Let us learn from Mauss:
the culture of gift against the ideology of the market
Speaking
of cognitive anti-bodies in the economic field, we can bring the example
of Mauss, the anti-utilitarian movement in social sciences, born at the
beginning of the years '80 in France -to which scholars like Alain
Calité, Jacques Godbout, Serge Latouche, Angelo Salsano belong, etc.-
which promotes the culture of gift against the ultra-power of the
"market". The gift is a unilateral, asymmetric gesture, expressing
gratuity. It, therefore, contradicts the law of the market as an
equivalent exchange. The gift generates a previously not existing new
sociality. We must witness to the culture of gift, (through the various
forms of volunteer services and civil economy).
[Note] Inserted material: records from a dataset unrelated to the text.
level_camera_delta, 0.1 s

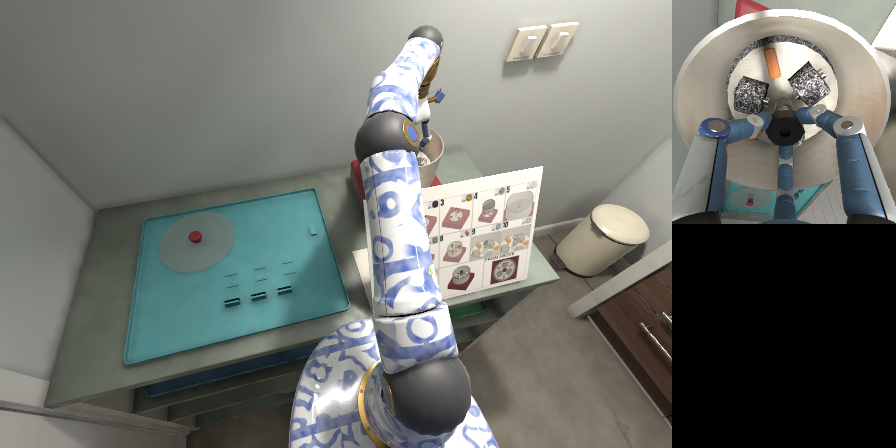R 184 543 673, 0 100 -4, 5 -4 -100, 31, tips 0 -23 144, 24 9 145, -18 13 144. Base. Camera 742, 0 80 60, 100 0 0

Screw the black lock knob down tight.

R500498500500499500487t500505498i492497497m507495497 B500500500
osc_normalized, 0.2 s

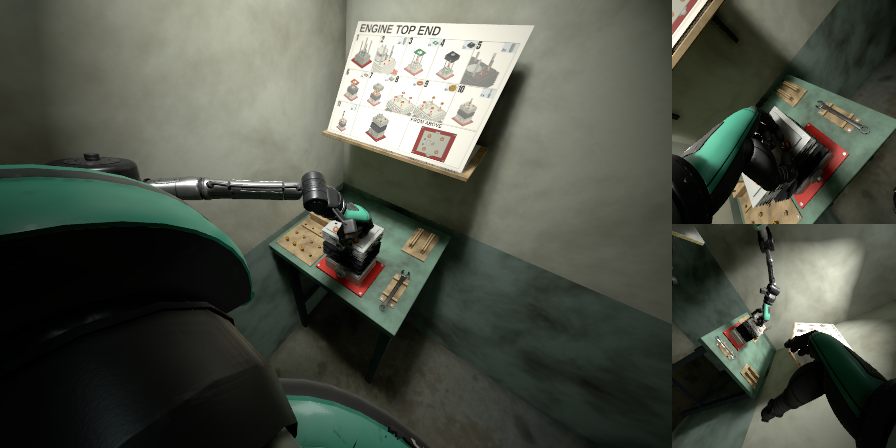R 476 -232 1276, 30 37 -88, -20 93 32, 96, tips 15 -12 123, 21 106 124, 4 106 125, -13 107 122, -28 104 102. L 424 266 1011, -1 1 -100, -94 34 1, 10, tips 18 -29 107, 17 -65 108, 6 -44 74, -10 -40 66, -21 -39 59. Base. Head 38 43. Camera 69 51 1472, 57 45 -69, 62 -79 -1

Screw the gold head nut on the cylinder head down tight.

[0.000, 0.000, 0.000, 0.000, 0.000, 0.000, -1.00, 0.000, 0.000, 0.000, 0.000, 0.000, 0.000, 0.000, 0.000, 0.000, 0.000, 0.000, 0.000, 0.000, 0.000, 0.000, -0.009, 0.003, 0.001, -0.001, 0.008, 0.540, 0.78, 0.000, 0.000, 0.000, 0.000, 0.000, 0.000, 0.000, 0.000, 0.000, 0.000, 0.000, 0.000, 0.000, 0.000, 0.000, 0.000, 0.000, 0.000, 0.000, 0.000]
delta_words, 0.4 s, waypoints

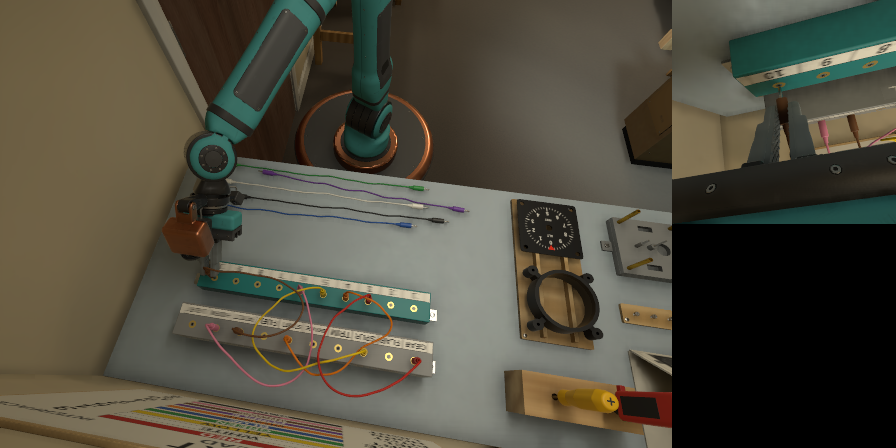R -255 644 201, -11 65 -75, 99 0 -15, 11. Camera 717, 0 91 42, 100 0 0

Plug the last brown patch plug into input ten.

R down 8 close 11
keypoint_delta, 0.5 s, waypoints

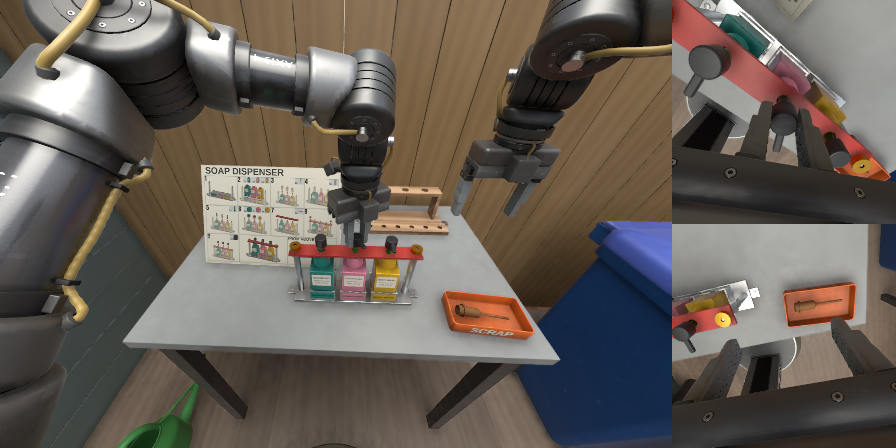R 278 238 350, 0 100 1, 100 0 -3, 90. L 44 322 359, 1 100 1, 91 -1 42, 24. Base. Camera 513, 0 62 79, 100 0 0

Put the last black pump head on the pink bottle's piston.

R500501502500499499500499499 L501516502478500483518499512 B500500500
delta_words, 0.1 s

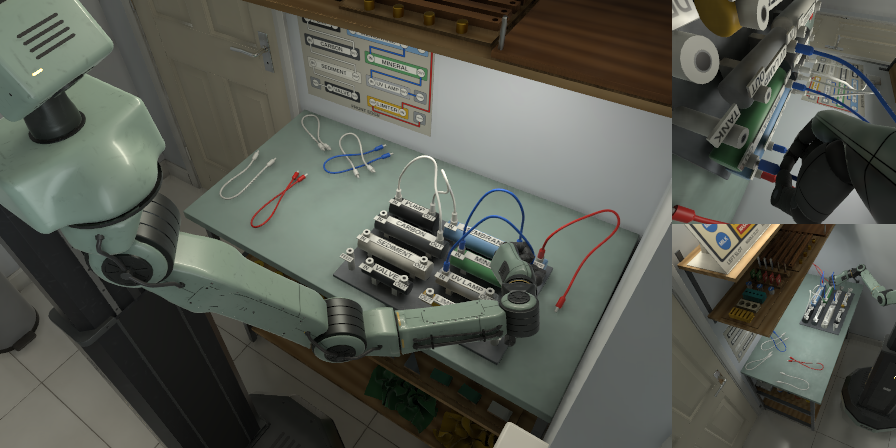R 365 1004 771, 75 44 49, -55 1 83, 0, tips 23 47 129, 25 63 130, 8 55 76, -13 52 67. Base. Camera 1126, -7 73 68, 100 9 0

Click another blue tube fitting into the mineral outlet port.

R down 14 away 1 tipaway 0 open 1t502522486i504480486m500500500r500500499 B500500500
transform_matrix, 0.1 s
Moreover, we must commit
ourselves to counteract the transformation of the market into culture,
(as we can see in the business-hospital, in the access of the economic
language to define the education processes in the school: formative
offer, debit-credit, portfolio, administration council, directing
manager, etc.). Therefore, we must denounce the primacy of economy,
which has replaced ethics and politics. In fact, they codify reality is
starting from a merchant oriented mentality. Economy becomes the matrix,
the reservoir from where we fetch the needful to re-baptise those
realities, which are not economic, as we have already seen.
Choosing the inter-culture as
a civilisation of conviviality
A new
education principle for an intercultural society cannot limit itself to
affirm the traditional values of tolerance and conviviality or, even,
the new values of the recognition of identity and the respect for the
diversity. We must do more: we must choose the compulsory way of the
intercultural reality.
In his
message for the World Day of the migrants and refugees (24th
November 2004), the Pope insists on the choice of intercultural
integration. The Christians are solicited not to be satisfied with a
simple tolerance, but to "reach sympathy". John Paul II says explicitly,
"We should promote a fully reciprocal fecundation of cultures. This
presupposes the knowledge of and the opening to the cultures
reciprocally. For this reason, we need to join the principle of respect,
of cultural difference, with that of safeguarding the common
indefeasible values, founded on the universal human rights. A reasonable
civic climate flows, which consents a friendly and serene conviviality.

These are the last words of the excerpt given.